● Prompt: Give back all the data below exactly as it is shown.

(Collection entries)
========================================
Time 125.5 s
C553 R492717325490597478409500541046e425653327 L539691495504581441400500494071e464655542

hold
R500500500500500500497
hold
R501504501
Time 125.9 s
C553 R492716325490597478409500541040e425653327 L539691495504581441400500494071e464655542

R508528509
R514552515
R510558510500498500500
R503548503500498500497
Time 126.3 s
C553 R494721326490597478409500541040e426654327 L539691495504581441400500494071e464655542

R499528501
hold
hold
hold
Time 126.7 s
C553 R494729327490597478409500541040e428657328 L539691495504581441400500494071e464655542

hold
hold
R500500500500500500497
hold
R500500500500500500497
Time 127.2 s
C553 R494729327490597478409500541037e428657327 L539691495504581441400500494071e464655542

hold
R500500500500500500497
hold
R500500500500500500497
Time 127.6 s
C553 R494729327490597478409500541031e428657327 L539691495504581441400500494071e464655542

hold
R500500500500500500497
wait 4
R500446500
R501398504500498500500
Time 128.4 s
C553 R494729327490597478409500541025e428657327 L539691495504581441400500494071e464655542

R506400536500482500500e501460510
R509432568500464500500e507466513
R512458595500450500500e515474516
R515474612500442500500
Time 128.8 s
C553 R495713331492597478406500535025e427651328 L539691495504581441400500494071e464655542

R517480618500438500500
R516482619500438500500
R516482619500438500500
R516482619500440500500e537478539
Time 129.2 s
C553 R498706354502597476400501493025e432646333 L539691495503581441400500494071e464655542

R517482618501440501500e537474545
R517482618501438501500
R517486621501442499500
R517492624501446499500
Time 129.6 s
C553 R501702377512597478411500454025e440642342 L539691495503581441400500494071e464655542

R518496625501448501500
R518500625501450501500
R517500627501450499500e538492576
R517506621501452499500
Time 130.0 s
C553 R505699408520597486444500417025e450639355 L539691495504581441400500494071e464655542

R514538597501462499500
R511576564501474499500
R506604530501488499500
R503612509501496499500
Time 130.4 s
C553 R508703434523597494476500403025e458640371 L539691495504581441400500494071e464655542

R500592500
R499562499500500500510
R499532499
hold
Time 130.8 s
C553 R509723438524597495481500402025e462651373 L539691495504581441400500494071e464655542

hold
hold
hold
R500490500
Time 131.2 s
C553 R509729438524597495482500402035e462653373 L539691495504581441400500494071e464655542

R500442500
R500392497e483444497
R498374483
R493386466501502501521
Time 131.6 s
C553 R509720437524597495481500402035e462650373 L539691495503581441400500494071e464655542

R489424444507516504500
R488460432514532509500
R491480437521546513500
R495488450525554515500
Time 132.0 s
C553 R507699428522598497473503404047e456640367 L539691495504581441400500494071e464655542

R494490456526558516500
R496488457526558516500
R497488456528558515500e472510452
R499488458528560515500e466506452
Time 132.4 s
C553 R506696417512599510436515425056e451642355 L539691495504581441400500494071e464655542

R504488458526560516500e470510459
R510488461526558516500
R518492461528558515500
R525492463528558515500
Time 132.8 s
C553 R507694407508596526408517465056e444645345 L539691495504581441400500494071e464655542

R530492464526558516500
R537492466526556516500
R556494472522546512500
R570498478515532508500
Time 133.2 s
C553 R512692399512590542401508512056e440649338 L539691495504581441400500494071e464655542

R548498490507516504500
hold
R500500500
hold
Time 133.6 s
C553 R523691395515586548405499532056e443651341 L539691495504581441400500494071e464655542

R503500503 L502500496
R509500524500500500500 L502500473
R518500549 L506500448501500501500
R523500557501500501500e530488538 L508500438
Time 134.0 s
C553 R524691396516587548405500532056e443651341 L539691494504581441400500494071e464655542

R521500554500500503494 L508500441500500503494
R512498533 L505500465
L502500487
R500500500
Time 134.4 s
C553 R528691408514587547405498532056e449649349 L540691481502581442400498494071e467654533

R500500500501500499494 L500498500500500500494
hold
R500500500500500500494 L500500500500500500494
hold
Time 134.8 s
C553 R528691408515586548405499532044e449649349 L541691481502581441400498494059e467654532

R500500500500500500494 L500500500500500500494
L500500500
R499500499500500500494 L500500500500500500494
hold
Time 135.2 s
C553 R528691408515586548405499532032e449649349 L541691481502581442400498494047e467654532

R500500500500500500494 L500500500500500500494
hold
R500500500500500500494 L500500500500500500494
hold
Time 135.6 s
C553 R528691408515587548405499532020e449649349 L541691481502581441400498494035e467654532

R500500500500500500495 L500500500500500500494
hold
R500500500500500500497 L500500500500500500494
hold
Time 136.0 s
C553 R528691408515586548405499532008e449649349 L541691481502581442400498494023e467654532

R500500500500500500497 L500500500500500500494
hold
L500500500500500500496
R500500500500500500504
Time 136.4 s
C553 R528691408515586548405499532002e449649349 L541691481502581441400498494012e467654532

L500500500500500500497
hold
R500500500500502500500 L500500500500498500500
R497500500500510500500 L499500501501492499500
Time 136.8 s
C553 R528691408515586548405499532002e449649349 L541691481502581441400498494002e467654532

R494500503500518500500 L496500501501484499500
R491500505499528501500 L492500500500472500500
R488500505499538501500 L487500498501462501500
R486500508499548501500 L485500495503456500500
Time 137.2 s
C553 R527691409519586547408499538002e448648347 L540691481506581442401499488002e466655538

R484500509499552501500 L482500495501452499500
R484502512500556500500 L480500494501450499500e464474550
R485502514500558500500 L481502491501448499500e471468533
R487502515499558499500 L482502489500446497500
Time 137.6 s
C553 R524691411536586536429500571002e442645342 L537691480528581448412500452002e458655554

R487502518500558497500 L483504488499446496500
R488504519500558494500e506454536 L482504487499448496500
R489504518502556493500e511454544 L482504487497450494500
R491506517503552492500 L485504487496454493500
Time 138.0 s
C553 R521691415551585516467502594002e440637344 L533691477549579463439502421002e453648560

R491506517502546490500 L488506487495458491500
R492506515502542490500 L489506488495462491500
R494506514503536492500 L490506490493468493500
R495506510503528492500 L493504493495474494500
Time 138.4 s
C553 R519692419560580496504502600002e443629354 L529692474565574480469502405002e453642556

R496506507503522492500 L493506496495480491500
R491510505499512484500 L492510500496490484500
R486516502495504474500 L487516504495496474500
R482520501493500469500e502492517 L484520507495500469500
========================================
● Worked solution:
Time 125.5 s
C553 R492717325490597478409500541046e425653327 L539691495504581441400500494071e464655542

hold
R500500500500500500497
hold
R501504501
Time 125.9 s
C553 R492716325490597478409500541040e425653327 L539691495504581441400500494071e464655542

R508528509
R514552515
R510558510500498500500
R503548503500498500497
Time 126.3 s
C553 R494721326490597478409500541040e426654327 L539691495504581441400500494071e464655542

R499528501
hold
hold
hold
Time 126.7 s
C553 R494729327490597478409500541040e428657328 L539691495504581441400500494071e464655542

hold
hold
R500500500500500500497
hold
R500500500500500500497
Time 127.2 s
C553 R494729327490597478409500541037e428657327 L539691495504581441400500494071e464655542

hold
R500500500500500500497
hold
R500500500500500500497
Time 127.6 s
C553 R494729327490597478409500541031e428657327 L539691495504581441400500494071e464655542

hold
R500500500500500500497
wait 4
R500446500
R501398504500498500500
Time 128.4 s
C553 R494729327490597478409500541025e428657327 L539691495504581441400500494071e464655542

R506400536500482500500e501460510
R509432568500464500500e507466513
R512458595500450500500e515474516
R515474612500442500500
Time 128.8 s
C553 R495713331492597478406500535025e427651328 L539691495504581441400500494071e464655542

R517480618500438500500
R516482619500438500500
R516482619500438500500
R516482619500440500500e537478539
Time 129.2 s
C553 R498706354502597476400501493025e432646333 L539691495503581441400500494071e464655542

R517482618501440501500e537474545
R517482618501438501500
R517486621501442499500
R517492624501446499500
Time 129.6 s
C553 R501702377512597478411500454025e440642342 L539691495503581441400500494071e464655542

R518496625501448501500
R518500625501450501500
R517500627501450499500e538492576
R517506621501452499500
Time 130.0 s
C553 R505699408520597486444500417025e450639355 L539691495504581441400500494071e464655542

R514538597501462499500
R511576564501474499500
R506604530501488499500
R503612509501496499500
Time 130.4 s
C553 R508703434523597494476500403025e458640371 L539691495504581441400500494071e464655542

R500592500
R499562499500500500510
R499532499
hold
Time 130.8 s
C553 R509723438524597495481500402025e462651373 L539691495504581441400500494071e464655542

hold
hold
hold
R500490500
Time 131.2 s
C553 R509729438524597495482500402035e462653373 L539691495504581441400500494071e464655542

R500442500
R500392497e483444497
R498374483
R493386466501502501521
Time 131.6 s
C553 R509720437524597495481500402035e462650373 L539691495503581441400500494071e464655542

R489424444507516504500
R488460432514532509500
R491480437521546513500
R495488450525554515500
Time 132.0 s
C553 R507699428522598497473503404047e456640367 L539691495504581441400500494071e464655542

R494490456526558516500
R496488457526558516500
R497488456528558515500e472510452
R499488458528560515500e466506452
Time 132.4 s
C553 R506696417512599510436515425056e451642355 L539691495504581441400500494071e464655542

R504488458526560516500e470510459
R510488461526558516500
R518492461528558515500
R525492463528558515500
Time 132.8 s
C553 R507694407508596526408517465056e444645345 L539691495504581441400500494071e464655542

R530492464526558516500
R537492466526556516500
R556494472522546512500
R570498478515532508500
Time 133.2 s
C553 R512692399512590542401508512056e440649338 L539691495504581441400500494071e464655542

R548498490507516504500
hold
R500500500
hold
Time 133.6 s
C553 R523691395515586548405499532056e443651341 L539691495504581441400500494071e464655542

R503500503 L502500496
R509500524500500500500 L502500473
R518500549 L506500448501500501500
R523500557501500501500e530488538 L508500438
Time 134.0 s
C553 R524691396516587548405500532056e443651341 L539691494504581441400500494071e464655542

R521500554500500503494 L508500441500500503494
R512498533 L505500465
L502500487
R500500500
Time 134.4 s
C553 R528691408514587547405498532056e449649349 L540691481502581442400498494071e467654533

R500500500501500499494 L500498500500500500494
hold
R500500500500500500494 L500500500500500500494
hold
Time 134.8 s
C553 R528691408515586548405499532044e449649349 L541691481502581441400498494059e467654532

R500500500500500500494 L500500500500500500494
L500500500
R499500499500500500494 L500500500500500500494
hold
Time 135.2 s
C553 R528691408515586548405499532032e449649349 L541691481502581442400498494047e467654532

R500500500500500500494 L500500500500500500494
hold
R500500500500500500494 L500500500500500500494
hold
Time 135.6 s
C553 R528691408515587548405499532020e449649349 L541691481502581441400498494035e467654532

R500500500500500500495 L500500500500500500494
hold
R500500500500500500497 L500500500500500500494
hold
Time 136.0 s
C553 R528691408515586548405499532008e449649349 L541691481502581442400498494023e467654532

R500500500500500500497 L500500500500500500494
hold
L500500500500500500496
R500500500500500500504
Time 136.4 s
C553 R528691408515586548405499532002e449649349 L541691481502581441400498494012e467654532

L500500500500500500497
hold
R500500500500502500500 L500500500500498500500
R497500500500510500500 L499500501501492499500
Time 136.8 s
C553 R528691408515586548405499532002e449649349 L541691481502581441400498494002e467654532

R494500503500518500500 L496500501501484499500
R491500505499528501500 L492500500500472500500
R488500505499538501500 L487500498501462501500
R486500508499548501500 L485500495503456500500
Time 137.2 s
C553 R527691409519586547408499538002e448648347 L540691481506581442401499488002e466655538

R484500509499552501500 L482500495501452499500
R484502512500556500500 L480500494501450499500e464474550
R485502514500558500500 L481502491501448499500e471468533
R487502515499558499500 L482502489500446497500
Time 137.6 s
C553 R524691411536586536429500571002e442645342 L537691480528581448412500452002e458655554

R487502518500558497500 L483504488499446496500
R488504519500558494500e506454536 L482504487499448496500
R489504518502556493500e511454544 L482504487497450494500
R491506517503552492500 L485504487496454493500
Time 138.0 s
C553 R521691415551585516467502594002e440637344 L533691477549579463439502421002e453648560

R491506517502546490500 L488506487495458491500
R492506515502542490500 L489506488495462491500
R494506514503536492500 L490506490493468493500
R495506510503528492500 L493504493495474494500
Time 138.4 s
C553 R519692419560580496504502600002e443629354 L529692474565574480469502405002e453642556

R496506507503522492500 L493506496495480491500
R491510505499512484500 L492510500496490484500
R486516502495504474500 L487516504495496474500
R482520501493500469500e502492517 L484520507495500469500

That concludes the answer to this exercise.